Jacques Karpman Identified
December 13, 2011
Jacques Karpman–Boutet was born in Paris in 1932 to Max and Marie Karpman. His sister, Suzanne Cohen, also a child survivor, had seen Jacques’s photo before and has a copy of it in her files. She doesn’t remember when it was taken but believes that it was while they were in an orphanage operated by members of the Union Générale des Israélites de France (UGIF) in Paris.
During the summer of 1942, Max Karpman, who was originally from Poland, was told to report to his local police precinct. He went to the precinct on the appointed day. He never returned. He was later deported to Auschwitz aboard Convoy 2 on June 5, 1942. He is believed to have been murdered there. Marie, Jacques, and Suzanne remained in Paris.
Out of concern for her children’s lives, Marie Karpman left Paris on what was supposed to be a short trip to visit some friends in the countryside to see if they would be able to hide her children. On the train back to Paris she was arrested. Suzanne and Jacques were taken in by kind neighbors. Marie was first incarcerated in Chateaubriand in Brittany. While there she met a French Red Cross worker named Annette Monod. When Chateaubriand was closed Marie was moved to Aincourt in Seine-et-Oise. Annette went to the Karpmans’ neighbors, gathered Suzanne and Jacques, and took them to Aincourt to be with their mother. When Aincourt was closed in 1942, the prisoners were to be transferred to other locations. Suzanne recalls that a French commissar contacted Annette and asked her to do something about four of the children in Aincourt: Jacques, Suzanne, Jacques Schildkraut, and another young girl whose name Suzanne cannot remember, but who was retrieved from the camp by a family member. Suzanne remembers getting on the same truck with Marie and Jacques and driving to Paris, where she and her brother said goodbye to their mother for the last time in the Red Cross headquarters. Marie was taken to Drancy and was later deported to Auschwitz aboard Convoy 32, which left Drancy on September 14, 1942. Like Max, Marie was never heard from again.
Suzanne credits this French commissar and Annette Monod with saving her and her brother’s lives. After parting from their mother, Jacques and Suzanne went to the orphanage operated by UGIF. Jacques was assigned to live on the boys’ floor while Suzanne lived above him on the girls’ floor. One day an orphanage manager came to tell Suzanne that a home in the countryside had been found for Jacques and that he would be leaving the orphanage. Jacques was nine years old at the time. Suzanne remembers this news as “being very hard to hear,” because she was being separated from yet another member of her family. Sometime after Jacques was taken to the countryside, German officers raided the orphanage. Suzanne hid throughout the night while other children were being taken away. At daylight, when she thought it was safe to leave her hiding spot, she approached some of the orphanage administrators who were still in the building. They suggested that she join her brother in hiding in the countryside. Suzanne believes that one of the administrators gave her enough money for the train ticket.
She traveled to Sermaise where the Satori family was hiding her brother.

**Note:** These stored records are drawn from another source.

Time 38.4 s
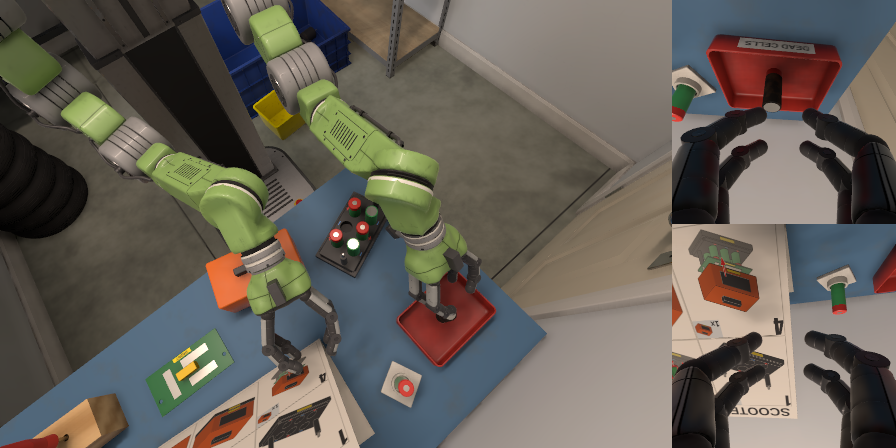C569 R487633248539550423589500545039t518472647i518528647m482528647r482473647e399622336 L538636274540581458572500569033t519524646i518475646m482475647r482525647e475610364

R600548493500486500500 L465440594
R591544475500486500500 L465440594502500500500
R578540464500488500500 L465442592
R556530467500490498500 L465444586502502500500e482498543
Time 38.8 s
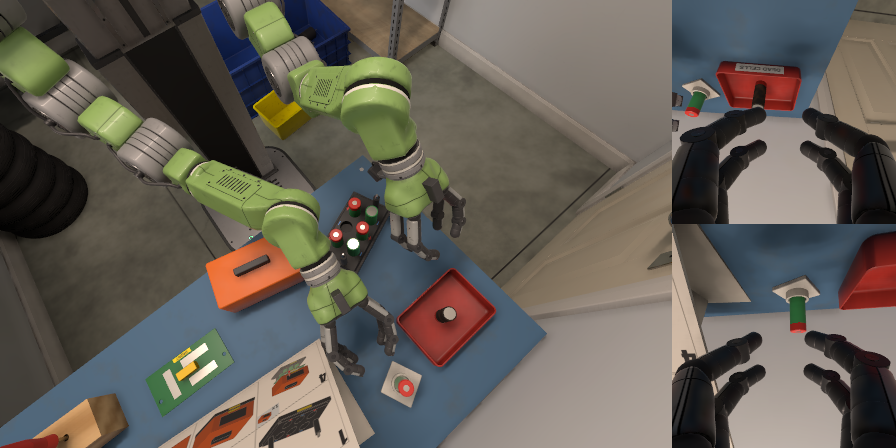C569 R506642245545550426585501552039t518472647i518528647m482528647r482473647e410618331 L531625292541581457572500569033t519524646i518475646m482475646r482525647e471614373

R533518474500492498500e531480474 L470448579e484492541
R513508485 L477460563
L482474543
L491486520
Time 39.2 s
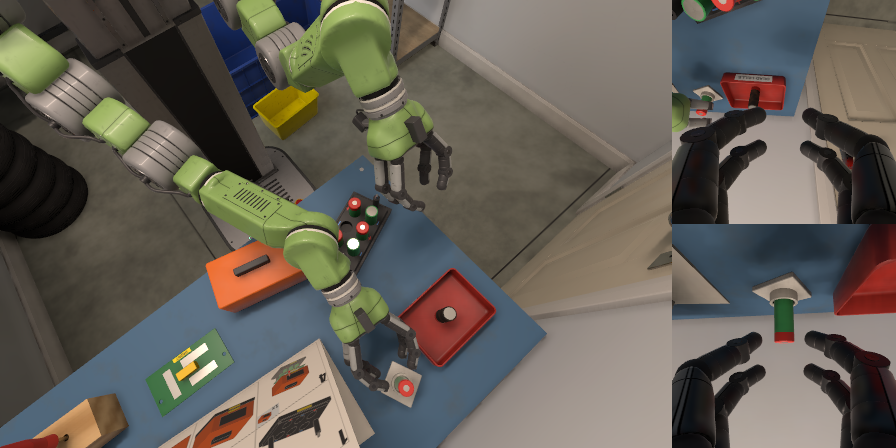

Suzanne remembers that conditions there were harsh. When she was reunited with Jacques, he was “malnourished and with hardly any shoes left on his feet.” He had been put to work watching pigs. Suzanne settled into life with the Satoris and Jacques as best as she could, but then Mrs. Satori asked her to leave the family and return immediately to Paris, where Suzanne had nowhere to go and no one to whom she could turn for help. Suzanne went back to the orphanage in Paris. There, the main physician, DuBois Wechsler, who was also Jewish, asked her where she was going to sleep that night. When she replied that she didn’t know, he took her to his home where he lived with his wife and three children. They decided that Suzanne would stay with them in Paris. She ended up remaining with them for ten years. A non-Jewish widow who was a friend of this family, Lucienne Boutet, came to visit one afternoon and asked if there was anything she could do to help a Jewish child in need. She herself had been adopted by the French Jewish poet Gustave Kahn. It was suggested that Jacques come back to Paris from Dourdan, where he had been moved after Sermaise. Lucienne later officially adopted Jacques.
Jacques Karpman-Boutet went on to become a physician. He met his wife, Sylvia Coenca, also a French native, while they were interning in the same hospital in Hackensack, New Jersey. They married in New Jersey and then returned to France where they both became doctors and adopted a child.
Jacques Karpman-Boutet passed away on July 2, 2011. Suzanne remembers that her brother was extremely proud of the memory of his adopted family and especially of the work and life of his adopted Jewish grandfather, Gustave Kahn.